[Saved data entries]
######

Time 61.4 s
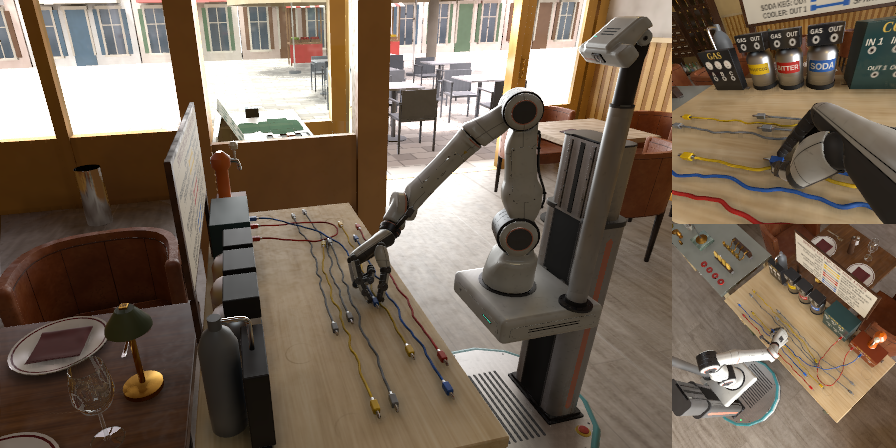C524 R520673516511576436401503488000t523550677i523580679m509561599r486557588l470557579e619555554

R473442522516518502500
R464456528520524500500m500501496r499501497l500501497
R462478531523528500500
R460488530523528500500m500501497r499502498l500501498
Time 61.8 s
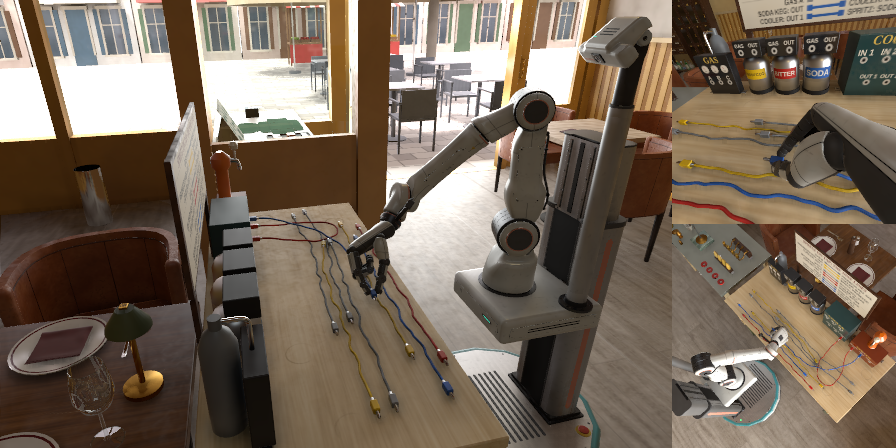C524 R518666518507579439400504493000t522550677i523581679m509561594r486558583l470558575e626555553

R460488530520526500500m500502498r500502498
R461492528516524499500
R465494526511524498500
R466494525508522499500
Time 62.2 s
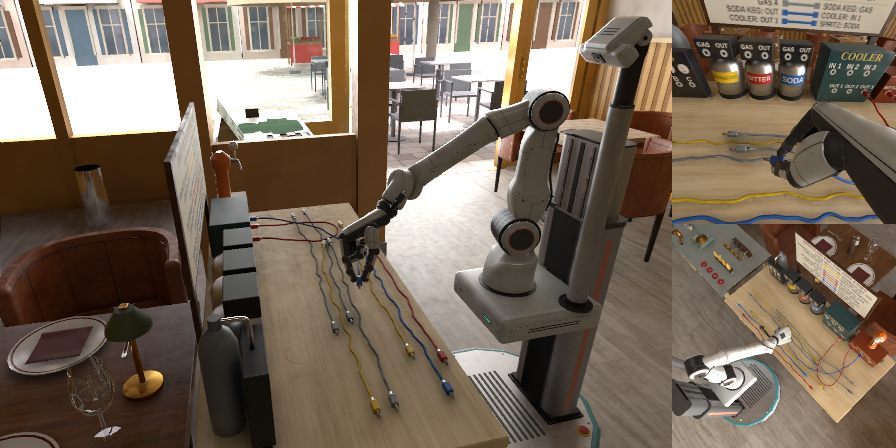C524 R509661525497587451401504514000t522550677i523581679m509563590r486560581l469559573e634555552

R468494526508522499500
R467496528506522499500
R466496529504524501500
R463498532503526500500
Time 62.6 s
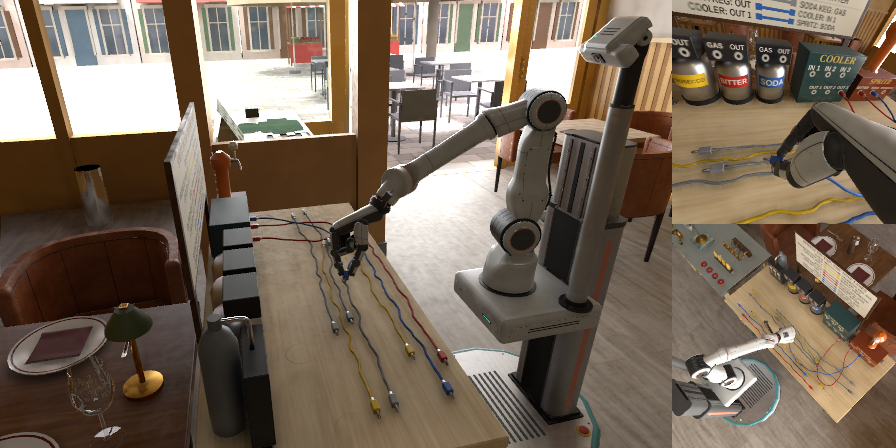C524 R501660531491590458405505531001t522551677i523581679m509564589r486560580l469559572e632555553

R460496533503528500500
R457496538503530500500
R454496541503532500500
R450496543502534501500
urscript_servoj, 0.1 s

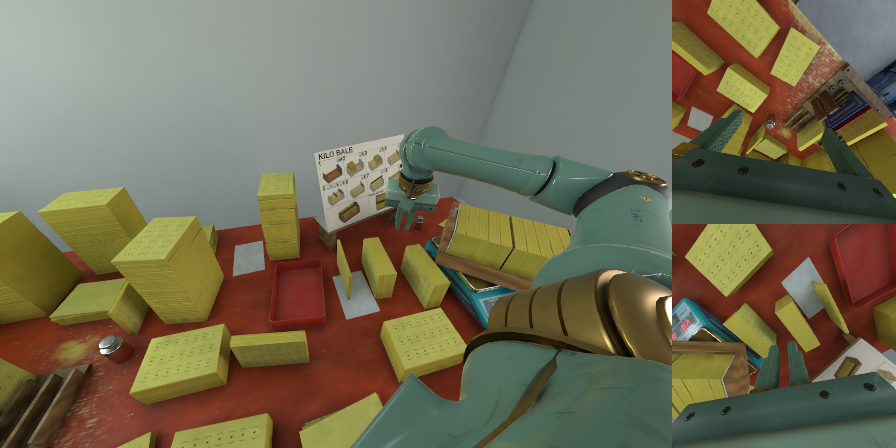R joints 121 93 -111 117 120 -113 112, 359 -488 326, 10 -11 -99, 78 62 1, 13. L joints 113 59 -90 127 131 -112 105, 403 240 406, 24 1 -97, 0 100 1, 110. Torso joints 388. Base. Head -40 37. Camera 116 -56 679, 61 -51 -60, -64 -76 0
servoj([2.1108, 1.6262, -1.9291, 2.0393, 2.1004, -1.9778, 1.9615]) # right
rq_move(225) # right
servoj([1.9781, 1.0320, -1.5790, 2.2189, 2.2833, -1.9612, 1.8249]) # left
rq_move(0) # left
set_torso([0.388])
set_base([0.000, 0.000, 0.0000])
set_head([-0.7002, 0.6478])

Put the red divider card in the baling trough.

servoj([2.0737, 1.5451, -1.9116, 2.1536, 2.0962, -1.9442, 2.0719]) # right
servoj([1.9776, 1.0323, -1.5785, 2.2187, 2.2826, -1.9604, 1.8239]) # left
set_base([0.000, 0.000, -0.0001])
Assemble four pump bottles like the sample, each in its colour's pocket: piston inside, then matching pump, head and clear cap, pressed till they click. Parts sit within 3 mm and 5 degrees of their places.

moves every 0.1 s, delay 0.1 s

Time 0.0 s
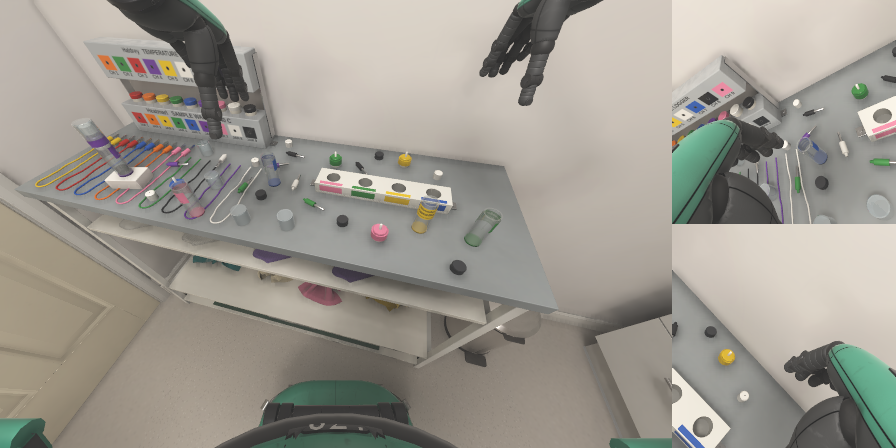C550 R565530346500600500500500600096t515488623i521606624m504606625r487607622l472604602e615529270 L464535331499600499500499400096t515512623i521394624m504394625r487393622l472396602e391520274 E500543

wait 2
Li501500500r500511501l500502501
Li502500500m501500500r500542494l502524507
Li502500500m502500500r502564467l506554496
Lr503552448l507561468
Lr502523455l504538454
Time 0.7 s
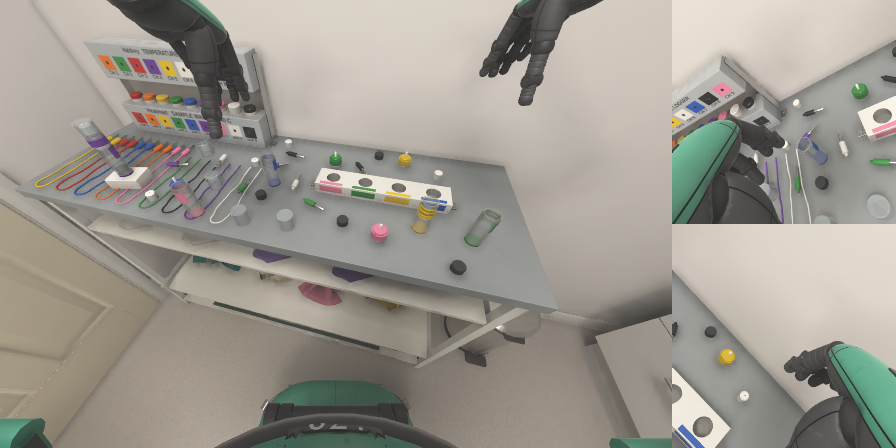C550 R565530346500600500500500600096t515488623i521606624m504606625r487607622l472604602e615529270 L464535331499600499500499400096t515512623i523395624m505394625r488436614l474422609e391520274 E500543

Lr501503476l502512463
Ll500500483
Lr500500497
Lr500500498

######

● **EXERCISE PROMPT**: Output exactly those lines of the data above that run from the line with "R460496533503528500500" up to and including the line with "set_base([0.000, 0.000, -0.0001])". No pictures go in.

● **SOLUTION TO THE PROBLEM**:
R460496533503528500500
R457496538503530500500
R454496541503532500500
R450496543502534501500
urscript_servoj, 0.1 s

R joints 121 93 -111 117 120 -113 112, 359 -488 326, 10 -11 -99, 78 62 1, 13. L joints 113 59 -90 127 131 -112 105, 403 240 406, 24 1 -97, 0 100 1, 110. Torso joints 388. Base. Head -40 37. Camera 116 -56 679, 61 -51 -60, -64 -76 0
servoj([2.1108, 1.6262, -1.9291, 2.0393, 2.1004, -1.9778, 1.9615]) # right
rq_move(225) # right
servoj([1.9781, 1.0320, -1.5790, 2.2189, 2.2833, -1.9612, 1.8249]) # left
rq_move(0) # left
set_torso([0.388])
set_base([0.000, 0.000, 0.0000])
set_head([-0.7002, 0.6478])

Put the red divider card in the baling trough.

servoj([2.0737, 1.5451, -1.9116, 2.1536, 2.0962, -1.9442, 2.0719]) # right
servoj([1.9776, 1.0323, -1.5785, 2.2187, 2.2826, -1.9604, 1.8239]) # left
set_base([0.000, 0.000, -0.0001])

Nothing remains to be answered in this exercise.